# How to take the internal circuitry of an IC into consideration when running simulation?

#### Yami

Joined Jan 18, 2016
282
Hi guys,
Random question, but it's been something that I have been wondering for sometime.
I been trying to simulate the control circuitry for the 'mode' control function of the TDA8924 amplifier chip. I have to assume a value for the 'load' of that particular pin. In this case I use a 100K resistor. This is the only way to figure out what the voltage at the pin would be due to the external components.
So my question is that is there a certain value I should be using for this pin 'load'? Different values for different kind of pins?Maybe a hint given on the datasheet? I can think of other instances where I might encounter the same issue, with different ICs I mean.
Thanks in advance for the help  #### ronsimpson

Joined Oct 7, 2019
684
I think there is an error in the data sheet. 'Max voltage on mode pin is 5.5V' One diagram shows a 5.6V Zener I think it should be a 5.1V Zener.
It is clear that when the switch is at "off" the voltage is 0V.
When the switch is in "on" the voltage is the Zener voltage.
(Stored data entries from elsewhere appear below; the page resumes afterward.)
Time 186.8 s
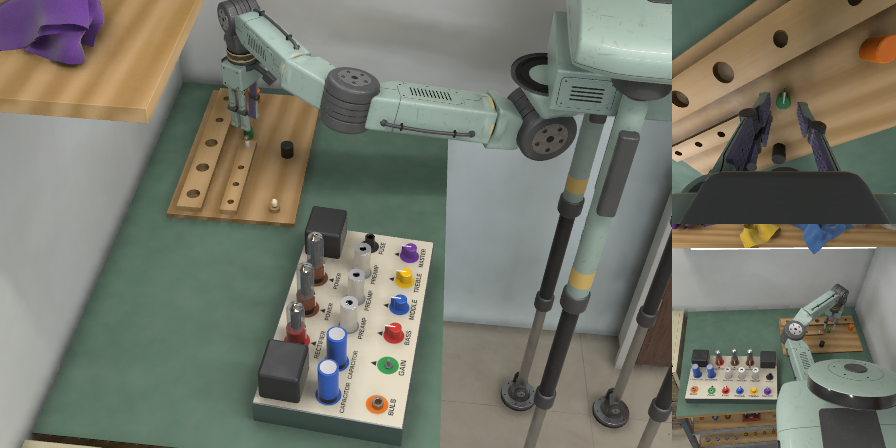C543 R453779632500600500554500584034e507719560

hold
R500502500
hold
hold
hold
I think 5.1V but maybe 5.6V which is over spec.
In "mute" mode the voltage should be about 2.6V +/-0.4V.
Assume Zener=5.0V for the sake of round numbers. R4 makes the top half of a voltage divider. Likely in side the IC there is a second 39K to ground. The two 39K resistor will cause of voltage of 1/2 Zener voltage. 5.0V/2=2.5V. I think the resistor inside the IC is 39k not 100k.

• Yami

#### Yami

Joined Jan 18, 2016
282
I think there is an error in the data sheet. 'Max voltage on mode pin is 5.5V' One diagram shows a 5.6V Zener I think it should be a 5.1V Zener.
It is clear that when the switch is at "off" the voltage is 0V.
When the switch is in "on" the voltage is the Zener voltage. I think 5.1V but maybe 5.6V which is over spec.
In "mute" mode the voltage should be about 2.6V +/-0.4V.
Assume Zener=5.0V for the sake of round numbers. R4 makes the top half of a voltage divider. Likely in side the IC there is a second 39K to ground. The two 39K resistor will cause of voltage of 1/2 Zener voltage. 5.0V/2=2.5V.
View attachment 207453
I think the resistor inside the IC is 39k not 100k.
Thanks @ronsimpson, I didn't mean only this instance. But in general. This was what I was messing around today. Can I ask though how you deduced that its a 39K resistor inside the IC.

#### ronsimpson

Joined Oct 7, 2019
684
I tried to explain that "mute" is defined by 2.6V+/-0.4V.
R4=39k. All this we know.
What we need to find is what resistor, along with a R4=39k, will take 5.1V and reduce it to 2.6V. (voltage divider formula)

• Yami

#### Alec_t

Joined Sep 17, 2013
11,324
But in general.
There is no 'in general'. Different ICs have different internal components.

• Yami